Friday, January 18, 2013
Tessa Hadley's recent stories reaching a deeper level
I've been kind of lukewarm toward the stories of Tessa Hadley that I've read in The New Yorker over the past few years and wondering why she's become such a go-to girl for the fiction editor(s) but her previous story, about a girl who goes for a ride with some guys as she tries to get away from her overprotective family and then things get way out of hand and now her current story in the NYer, Experience, about a 20-something recent divorcee who is house sitting in London and becomes strangely involved with the life of the absent homeowner, first curious about her life as any and every housesitter would be and is, then snooping among locked-away possessions in the attic, makes some odd discoveries about the personality of the absent woman (some of this a little improbably - who keeps a diary anymore? - seemed like a trope out of a 19th-century novel, but convenient to convey plot info), then, when woman's ex boyfriend stops by and housesitter, Laura, knows way more about the relationship than she should the story gets interesting.

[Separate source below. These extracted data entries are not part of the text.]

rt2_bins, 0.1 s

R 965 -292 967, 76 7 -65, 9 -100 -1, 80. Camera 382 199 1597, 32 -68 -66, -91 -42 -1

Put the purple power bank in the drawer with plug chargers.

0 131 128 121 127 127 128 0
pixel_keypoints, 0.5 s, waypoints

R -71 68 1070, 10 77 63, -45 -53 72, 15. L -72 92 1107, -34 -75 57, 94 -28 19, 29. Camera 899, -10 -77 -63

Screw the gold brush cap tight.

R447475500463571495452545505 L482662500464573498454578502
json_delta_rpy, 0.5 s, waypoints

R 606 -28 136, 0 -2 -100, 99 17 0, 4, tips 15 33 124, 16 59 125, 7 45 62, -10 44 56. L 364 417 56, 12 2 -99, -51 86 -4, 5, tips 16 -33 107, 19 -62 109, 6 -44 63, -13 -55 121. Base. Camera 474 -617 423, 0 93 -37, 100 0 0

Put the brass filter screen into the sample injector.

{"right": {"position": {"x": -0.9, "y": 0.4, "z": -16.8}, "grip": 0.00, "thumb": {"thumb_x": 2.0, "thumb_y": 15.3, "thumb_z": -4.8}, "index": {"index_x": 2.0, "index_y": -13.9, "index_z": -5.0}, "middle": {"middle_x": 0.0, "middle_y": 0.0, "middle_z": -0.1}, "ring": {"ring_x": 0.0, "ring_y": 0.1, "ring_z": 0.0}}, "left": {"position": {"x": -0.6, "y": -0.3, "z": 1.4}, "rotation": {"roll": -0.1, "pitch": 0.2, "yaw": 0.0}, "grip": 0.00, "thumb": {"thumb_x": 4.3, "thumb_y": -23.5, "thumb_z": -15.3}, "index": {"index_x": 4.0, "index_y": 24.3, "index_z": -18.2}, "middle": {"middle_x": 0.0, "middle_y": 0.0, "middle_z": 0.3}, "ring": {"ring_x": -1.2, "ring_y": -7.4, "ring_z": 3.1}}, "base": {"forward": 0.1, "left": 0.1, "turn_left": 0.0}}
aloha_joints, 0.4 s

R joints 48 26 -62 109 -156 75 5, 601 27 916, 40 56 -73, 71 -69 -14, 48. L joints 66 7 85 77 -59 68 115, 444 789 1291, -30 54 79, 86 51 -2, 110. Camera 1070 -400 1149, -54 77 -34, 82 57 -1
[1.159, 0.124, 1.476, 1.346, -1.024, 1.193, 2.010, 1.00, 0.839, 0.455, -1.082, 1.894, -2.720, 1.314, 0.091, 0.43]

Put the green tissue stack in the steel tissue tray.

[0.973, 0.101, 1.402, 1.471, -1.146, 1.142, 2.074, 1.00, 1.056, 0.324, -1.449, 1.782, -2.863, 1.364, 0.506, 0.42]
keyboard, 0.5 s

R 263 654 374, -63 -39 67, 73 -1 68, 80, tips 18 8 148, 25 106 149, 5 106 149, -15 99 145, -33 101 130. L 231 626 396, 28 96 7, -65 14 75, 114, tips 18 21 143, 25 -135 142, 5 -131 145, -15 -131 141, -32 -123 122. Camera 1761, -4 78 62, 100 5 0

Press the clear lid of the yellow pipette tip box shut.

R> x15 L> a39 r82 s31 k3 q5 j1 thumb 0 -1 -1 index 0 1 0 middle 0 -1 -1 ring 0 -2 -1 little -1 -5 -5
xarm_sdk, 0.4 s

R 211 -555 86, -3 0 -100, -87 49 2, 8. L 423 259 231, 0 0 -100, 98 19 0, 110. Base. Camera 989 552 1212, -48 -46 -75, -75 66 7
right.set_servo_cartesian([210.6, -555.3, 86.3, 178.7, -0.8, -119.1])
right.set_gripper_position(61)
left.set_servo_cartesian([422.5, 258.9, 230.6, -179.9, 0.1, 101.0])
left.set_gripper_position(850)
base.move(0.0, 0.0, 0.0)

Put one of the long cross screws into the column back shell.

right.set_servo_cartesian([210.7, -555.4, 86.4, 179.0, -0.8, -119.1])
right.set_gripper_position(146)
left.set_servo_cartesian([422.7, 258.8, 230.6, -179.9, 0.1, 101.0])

In the British way, the story cools down before anything really weird or violent takes place - everyone's very civic and civil in the end, as Laura moves on with her life, but the story does end with a kicking line. All told, I think this and previous story show a deeper level of thinking in Hadley's stories, as she continues to explore the lives of contemporary British (usually London?) women, mostly younger women, often (though not in Experience) of the working class - and this story shows how in a few deft strokes at the outset Hadley can establish character and mood. I very much like the first-person narration here (often, I don't), in which Laura truly seems like one who is reflecting back on her life, on her then-innocence, from a vantage of experience: we sense the sadness and isolation of the recently divorced woman as she struggles to build a life from the broken pieces of the life of another.